My Daughter’s Rare Genetic Disease Taught Us the Meaning of Strength
It’s been about a year and a half since you entered our lives, and I’m still not entirely sure how I feel about you. I will probably never forgive you for choosing to live within my innocent baby girl. She is the most precious thing in my world and does not deserve to have you attempting to destroy her cells, making her sick and forcing her to take so much medicine to keep you under control.
Things haven’t exactly been easy since you first introduced yourself. We’ve had to adjust to a whole new routine of around the clock medications, blood draws and doctor visits. We endured a disastrous week with an NG tube, experienced a lot of heartache and have cleaned up more puke than I could have ever imagined.
You’ve opened our eyes to the rare genetic disease world and all the struggles that come with it. Whether it’s fighting with insurance companies over expensive medications they’ve never heard of, advocating for the right to drugs that are used elsewhere in the world but not approved in our country or struggling with the decision to try for another child knowing there’s a one in four chance they’ll also have to live with you — you’ve made us realize life is unnecessarily hard for those who struggle enough already.
However, I think you chose the wrong family to mess with. At just 2 years old, my daughter has proven she will not let you control her life or stop her from achieving any of her goals. The strength and determination she’s shown is beyond anything I would’ve imagined in such a little person.
We are in awe of how rarely she lets you get her down. She loves life and has the most beautiful smile we’ve ever seen. Her strong will inspires us to do everything we can to ensure you cause as little damage as possible. We advocate on her behalf and let her know there is nothing that can hold her back. We make sure her love for life continues by surrounding her with her loving and supportive friends and family.

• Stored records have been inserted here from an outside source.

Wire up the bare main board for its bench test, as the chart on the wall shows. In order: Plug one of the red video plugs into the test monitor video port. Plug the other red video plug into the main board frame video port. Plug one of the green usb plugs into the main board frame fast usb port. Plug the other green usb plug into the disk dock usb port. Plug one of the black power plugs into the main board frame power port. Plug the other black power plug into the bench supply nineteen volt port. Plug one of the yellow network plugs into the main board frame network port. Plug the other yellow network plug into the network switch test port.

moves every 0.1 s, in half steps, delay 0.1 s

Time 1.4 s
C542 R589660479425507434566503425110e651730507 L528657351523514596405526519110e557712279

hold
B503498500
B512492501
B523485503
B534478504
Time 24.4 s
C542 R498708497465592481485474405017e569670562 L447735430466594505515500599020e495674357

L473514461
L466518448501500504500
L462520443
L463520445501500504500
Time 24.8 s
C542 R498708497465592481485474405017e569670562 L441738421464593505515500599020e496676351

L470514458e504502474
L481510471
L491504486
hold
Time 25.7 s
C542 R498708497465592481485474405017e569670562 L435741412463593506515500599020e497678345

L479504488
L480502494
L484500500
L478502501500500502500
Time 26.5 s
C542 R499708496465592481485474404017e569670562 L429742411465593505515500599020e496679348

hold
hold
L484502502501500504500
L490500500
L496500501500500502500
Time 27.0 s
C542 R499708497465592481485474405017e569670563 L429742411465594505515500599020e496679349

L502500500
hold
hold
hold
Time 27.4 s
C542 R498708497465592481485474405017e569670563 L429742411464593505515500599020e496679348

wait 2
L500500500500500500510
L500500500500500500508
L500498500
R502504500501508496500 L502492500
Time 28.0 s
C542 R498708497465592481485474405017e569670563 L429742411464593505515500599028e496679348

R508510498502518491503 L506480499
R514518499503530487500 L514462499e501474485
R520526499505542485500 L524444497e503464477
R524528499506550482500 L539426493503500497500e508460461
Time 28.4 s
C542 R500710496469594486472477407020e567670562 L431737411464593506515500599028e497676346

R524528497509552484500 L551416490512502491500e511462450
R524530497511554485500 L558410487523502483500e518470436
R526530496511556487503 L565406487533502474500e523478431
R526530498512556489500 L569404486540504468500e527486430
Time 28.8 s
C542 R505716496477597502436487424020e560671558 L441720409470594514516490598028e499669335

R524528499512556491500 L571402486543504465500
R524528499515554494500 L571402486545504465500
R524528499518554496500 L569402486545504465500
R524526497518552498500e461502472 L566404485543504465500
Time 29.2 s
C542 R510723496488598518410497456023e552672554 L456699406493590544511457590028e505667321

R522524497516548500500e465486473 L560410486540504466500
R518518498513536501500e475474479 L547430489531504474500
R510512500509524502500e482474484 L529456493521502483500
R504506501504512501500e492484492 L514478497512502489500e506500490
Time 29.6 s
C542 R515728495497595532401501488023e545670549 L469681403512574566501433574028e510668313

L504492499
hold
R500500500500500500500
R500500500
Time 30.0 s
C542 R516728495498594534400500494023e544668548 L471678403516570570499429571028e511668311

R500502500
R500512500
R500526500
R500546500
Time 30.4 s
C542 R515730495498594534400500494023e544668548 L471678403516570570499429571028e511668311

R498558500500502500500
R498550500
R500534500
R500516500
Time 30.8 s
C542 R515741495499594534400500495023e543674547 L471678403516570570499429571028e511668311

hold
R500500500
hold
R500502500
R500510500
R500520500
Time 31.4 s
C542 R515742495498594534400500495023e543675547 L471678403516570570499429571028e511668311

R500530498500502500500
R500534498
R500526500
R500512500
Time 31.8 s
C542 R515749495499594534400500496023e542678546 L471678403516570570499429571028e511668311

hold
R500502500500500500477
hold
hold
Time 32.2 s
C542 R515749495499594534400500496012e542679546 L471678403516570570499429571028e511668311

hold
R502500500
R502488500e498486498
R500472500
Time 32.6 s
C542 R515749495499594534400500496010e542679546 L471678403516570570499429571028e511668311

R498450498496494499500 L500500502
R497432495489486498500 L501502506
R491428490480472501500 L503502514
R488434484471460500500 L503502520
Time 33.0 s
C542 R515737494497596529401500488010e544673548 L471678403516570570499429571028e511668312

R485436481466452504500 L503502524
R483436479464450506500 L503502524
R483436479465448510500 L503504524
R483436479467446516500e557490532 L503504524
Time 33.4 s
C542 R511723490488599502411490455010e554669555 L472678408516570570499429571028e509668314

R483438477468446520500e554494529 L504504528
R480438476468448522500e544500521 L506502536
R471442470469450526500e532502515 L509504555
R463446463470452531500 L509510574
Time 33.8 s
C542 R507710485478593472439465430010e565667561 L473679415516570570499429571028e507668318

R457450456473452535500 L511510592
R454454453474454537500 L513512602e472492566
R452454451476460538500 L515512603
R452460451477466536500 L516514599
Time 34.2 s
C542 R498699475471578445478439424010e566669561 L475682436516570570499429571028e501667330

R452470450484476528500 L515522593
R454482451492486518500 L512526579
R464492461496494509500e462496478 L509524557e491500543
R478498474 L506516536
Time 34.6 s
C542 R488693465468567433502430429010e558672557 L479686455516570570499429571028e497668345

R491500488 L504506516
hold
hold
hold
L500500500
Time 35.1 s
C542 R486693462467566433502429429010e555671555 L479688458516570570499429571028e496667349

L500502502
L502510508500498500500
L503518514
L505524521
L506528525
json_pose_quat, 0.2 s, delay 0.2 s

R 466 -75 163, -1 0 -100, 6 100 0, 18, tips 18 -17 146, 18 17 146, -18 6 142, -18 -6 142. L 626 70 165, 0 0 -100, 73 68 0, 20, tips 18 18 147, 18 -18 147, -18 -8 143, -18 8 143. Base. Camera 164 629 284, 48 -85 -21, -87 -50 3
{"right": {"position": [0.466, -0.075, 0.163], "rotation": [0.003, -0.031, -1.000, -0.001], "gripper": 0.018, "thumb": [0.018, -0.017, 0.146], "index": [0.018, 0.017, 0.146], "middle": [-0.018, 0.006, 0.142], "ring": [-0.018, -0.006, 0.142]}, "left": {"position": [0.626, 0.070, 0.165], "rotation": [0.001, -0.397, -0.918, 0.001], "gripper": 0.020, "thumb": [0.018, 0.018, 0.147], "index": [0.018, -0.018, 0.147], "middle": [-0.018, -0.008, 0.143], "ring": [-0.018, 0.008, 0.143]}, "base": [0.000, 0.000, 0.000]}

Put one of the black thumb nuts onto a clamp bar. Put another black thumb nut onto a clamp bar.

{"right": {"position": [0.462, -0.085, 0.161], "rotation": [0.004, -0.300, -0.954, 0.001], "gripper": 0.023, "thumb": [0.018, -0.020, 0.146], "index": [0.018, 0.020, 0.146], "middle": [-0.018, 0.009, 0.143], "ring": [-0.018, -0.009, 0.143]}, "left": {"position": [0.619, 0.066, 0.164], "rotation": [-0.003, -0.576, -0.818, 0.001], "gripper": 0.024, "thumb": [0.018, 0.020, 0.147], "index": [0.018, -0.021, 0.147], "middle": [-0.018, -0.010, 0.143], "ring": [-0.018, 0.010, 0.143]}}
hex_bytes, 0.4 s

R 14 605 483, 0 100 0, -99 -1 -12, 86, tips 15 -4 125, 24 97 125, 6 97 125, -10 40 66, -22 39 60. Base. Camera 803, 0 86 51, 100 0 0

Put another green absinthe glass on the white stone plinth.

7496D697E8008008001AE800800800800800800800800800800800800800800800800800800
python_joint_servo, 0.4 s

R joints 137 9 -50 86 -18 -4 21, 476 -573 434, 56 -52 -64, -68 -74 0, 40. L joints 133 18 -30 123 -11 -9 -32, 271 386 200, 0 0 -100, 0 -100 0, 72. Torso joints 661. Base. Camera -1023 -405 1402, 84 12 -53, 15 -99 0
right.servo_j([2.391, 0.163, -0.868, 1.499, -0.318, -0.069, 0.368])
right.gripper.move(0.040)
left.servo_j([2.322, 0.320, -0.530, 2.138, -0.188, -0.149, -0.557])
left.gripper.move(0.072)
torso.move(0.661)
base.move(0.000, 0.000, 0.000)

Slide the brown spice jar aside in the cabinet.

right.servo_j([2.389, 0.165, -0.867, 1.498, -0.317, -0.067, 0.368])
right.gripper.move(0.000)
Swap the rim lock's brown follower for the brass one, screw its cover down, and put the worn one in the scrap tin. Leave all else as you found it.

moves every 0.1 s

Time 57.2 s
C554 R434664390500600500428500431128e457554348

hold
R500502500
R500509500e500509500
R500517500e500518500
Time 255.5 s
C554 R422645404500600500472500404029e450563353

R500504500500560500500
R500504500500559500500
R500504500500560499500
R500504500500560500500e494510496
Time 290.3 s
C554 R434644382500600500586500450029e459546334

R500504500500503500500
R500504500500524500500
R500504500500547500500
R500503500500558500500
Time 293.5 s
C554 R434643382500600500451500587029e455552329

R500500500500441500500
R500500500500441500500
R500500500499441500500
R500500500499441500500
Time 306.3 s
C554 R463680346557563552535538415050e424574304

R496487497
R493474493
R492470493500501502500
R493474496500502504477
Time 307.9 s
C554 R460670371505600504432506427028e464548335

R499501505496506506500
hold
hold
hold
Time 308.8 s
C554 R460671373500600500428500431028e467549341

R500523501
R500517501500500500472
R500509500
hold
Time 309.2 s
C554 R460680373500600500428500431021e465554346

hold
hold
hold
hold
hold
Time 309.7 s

Finally, I need to thank you. Thank you for you showing me my daughter’s incredible strength. I know her future will be bright because of how hard she works. Thank you for introducing us to some of the most amazing and supportive families who also live with your presence. The cystinosis community is strong and determined to fundraise and raise awareness until you become a thing of the past.
Begrudgingly, I must thank you for being one of the 5 percent of rare genetic diseases with FDA approved medications. As much as we complain, we are forever grateful you can be managed. To know my daughter can still live a relatively normal, healthy life well into adulthood is by far the greatest gift you’ve given us since we first heard your name.
Although I’m still stuck in this love/hate relationship with you, I think I’m going to take a page from my daughter’s book for now and choose to not let you get me down, either.
Follow Elsie’s journey on Elsinosis: Living with Cystinosis.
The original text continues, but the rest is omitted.